RCON (Remote Console)
Section titled “RCON (Remote Console)”RCON allows admins to send console commands to the server over the network, without direct access to the server’s terminal.
If you want to support remote administration, implementing a basic RCON protocol gives hosting platforms the ability to build admin UIs that issue commands on behalf of server owners. Valve’s Source RCON protocol is widely supported by existing tools, but any TCP-based command protocol works.
RCON should be:
- Disabled by default
- Password-protected
- On a configurable port
- Rate-limited to prevent abuse
Avoid TTYs or Custom Console Implementations
Section titled “Avoid TTYs or Custom Console Implementations”Some engines provide a built-in console window or TTY interface. This can be useful for local development, but it is not suitable for production servers running in headless environments. If your engine has a built-in console, make sure it also supports writing to STDOUT and reading from STDIN so that hosting platforms can interact with it. Do not rely solely on a custom console implementation that may not work in all environments.

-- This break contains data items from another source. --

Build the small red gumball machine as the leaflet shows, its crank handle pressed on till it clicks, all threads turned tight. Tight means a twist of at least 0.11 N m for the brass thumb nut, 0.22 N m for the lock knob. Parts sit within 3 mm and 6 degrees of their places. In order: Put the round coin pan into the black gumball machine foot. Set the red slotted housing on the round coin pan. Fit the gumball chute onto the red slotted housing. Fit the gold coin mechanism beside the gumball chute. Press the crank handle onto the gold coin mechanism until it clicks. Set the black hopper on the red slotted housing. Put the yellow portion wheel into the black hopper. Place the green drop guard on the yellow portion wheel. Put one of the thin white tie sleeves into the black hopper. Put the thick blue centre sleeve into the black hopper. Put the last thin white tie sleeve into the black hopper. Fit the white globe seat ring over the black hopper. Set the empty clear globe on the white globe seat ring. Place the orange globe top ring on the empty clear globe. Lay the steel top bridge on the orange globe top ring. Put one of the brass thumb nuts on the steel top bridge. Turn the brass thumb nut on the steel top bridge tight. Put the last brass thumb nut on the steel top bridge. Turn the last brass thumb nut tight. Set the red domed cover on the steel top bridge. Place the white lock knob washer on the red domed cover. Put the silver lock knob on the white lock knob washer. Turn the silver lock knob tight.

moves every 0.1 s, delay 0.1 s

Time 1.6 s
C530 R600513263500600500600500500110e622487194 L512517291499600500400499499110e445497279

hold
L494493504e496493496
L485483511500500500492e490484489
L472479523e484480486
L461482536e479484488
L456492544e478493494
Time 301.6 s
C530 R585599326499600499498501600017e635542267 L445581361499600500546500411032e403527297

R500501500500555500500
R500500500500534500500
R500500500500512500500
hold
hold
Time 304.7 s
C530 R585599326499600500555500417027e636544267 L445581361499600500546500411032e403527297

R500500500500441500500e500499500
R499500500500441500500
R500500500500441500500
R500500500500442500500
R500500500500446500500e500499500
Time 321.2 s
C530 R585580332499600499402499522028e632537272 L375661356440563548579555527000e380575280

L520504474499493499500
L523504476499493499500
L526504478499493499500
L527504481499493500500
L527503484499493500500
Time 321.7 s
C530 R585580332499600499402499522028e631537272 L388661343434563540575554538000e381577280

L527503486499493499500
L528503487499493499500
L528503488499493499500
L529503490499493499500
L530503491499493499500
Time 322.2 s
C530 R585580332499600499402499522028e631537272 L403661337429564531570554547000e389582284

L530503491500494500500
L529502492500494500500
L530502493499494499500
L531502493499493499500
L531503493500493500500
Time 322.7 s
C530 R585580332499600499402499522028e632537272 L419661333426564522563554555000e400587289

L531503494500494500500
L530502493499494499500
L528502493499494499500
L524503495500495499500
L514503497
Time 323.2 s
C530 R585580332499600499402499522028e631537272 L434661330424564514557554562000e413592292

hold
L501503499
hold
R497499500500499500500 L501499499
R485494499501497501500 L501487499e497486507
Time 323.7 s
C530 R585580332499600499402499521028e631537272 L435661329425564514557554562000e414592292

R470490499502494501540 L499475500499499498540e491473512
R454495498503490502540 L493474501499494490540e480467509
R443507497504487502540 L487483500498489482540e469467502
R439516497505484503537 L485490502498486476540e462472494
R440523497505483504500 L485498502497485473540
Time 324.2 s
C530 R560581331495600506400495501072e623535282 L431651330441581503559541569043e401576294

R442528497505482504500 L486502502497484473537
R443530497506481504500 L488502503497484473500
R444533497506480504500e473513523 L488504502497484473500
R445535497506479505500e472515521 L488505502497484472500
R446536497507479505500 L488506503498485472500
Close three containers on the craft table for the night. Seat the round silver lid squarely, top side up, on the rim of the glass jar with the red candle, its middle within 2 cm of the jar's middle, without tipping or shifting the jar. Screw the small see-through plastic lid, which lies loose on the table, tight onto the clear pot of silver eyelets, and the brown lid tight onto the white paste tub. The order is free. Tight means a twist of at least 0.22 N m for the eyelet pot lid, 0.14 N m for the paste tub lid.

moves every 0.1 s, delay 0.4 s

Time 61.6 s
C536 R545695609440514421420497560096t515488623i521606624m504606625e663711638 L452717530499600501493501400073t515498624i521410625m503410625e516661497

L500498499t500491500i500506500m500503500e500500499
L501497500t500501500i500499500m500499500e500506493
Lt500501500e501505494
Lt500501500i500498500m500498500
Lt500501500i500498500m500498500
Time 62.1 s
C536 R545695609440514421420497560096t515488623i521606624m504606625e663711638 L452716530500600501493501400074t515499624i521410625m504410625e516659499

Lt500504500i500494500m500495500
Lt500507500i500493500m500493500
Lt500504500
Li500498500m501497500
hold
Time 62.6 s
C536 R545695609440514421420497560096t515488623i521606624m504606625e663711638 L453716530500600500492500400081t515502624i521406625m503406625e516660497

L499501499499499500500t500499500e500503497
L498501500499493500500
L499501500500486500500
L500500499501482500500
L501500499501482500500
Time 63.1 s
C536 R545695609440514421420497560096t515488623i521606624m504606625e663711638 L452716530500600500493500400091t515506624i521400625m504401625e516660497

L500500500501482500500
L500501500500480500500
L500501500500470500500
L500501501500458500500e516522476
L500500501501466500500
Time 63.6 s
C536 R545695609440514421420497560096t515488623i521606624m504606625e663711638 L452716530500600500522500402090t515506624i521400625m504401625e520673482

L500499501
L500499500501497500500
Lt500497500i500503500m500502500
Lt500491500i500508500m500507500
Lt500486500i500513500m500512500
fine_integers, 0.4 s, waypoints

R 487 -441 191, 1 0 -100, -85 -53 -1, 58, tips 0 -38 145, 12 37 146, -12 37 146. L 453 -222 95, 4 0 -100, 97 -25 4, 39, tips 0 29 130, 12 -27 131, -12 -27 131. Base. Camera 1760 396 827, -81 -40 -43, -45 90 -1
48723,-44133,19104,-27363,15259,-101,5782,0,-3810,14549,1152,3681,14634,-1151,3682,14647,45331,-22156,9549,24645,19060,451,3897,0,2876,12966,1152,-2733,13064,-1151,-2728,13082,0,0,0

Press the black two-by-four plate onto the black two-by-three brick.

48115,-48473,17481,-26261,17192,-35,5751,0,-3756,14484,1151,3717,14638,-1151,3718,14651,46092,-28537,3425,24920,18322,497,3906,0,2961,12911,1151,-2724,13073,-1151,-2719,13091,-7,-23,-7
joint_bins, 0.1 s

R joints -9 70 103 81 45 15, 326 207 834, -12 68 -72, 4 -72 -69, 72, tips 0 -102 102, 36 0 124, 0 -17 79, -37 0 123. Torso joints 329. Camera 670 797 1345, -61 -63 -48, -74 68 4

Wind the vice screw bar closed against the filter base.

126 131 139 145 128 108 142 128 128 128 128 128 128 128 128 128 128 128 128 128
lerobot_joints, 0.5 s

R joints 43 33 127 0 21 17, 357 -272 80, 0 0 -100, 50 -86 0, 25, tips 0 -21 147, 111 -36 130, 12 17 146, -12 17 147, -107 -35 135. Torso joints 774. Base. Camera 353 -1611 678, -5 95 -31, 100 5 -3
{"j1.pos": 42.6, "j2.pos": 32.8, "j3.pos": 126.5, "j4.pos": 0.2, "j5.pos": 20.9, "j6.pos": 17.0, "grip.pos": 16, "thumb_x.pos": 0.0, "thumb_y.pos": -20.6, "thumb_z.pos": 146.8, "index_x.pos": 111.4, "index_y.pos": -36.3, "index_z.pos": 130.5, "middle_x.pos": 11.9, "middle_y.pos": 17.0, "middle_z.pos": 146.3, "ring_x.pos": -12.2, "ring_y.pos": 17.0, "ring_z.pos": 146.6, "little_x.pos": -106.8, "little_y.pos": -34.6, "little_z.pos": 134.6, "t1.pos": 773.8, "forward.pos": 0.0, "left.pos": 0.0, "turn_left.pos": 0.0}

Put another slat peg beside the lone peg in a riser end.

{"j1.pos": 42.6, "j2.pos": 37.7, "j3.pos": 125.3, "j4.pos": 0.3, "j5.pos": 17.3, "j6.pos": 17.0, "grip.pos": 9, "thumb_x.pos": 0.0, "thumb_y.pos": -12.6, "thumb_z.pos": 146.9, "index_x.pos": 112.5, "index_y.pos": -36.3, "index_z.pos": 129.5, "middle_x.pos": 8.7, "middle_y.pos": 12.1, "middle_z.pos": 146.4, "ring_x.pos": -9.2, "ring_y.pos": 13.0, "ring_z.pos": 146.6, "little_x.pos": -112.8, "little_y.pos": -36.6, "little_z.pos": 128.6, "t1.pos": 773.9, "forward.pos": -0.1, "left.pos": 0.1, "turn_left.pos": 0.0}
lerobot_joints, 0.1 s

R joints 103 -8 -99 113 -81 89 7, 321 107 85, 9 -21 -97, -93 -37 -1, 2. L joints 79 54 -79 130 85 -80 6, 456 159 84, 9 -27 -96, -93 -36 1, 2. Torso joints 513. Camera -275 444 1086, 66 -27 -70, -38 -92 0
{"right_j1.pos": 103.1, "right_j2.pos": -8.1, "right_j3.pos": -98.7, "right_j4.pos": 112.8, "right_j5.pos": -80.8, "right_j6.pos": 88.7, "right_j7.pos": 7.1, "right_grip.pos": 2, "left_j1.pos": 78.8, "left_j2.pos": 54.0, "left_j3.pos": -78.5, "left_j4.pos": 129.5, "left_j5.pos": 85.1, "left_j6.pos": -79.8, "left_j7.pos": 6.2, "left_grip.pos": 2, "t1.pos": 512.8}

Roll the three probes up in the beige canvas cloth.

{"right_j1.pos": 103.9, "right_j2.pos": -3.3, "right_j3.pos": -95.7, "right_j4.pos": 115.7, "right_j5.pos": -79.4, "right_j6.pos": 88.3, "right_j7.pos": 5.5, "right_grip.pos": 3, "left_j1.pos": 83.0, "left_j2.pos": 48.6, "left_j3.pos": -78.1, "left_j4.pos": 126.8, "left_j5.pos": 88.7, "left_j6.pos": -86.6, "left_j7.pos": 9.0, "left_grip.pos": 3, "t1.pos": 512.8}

If you must use a custom console for development, consider adding a “batch mode” that bypasses the custom console and uses standard input/output instead via a -batchmode option or similar. This gives you the best of both worlds: a rich console experience during development and a compatible interface for hosting platforms in production. STDOUT/STDERR streams should not be littered with ANSI escapes or cursor control codes that make them unreadable by log parsers.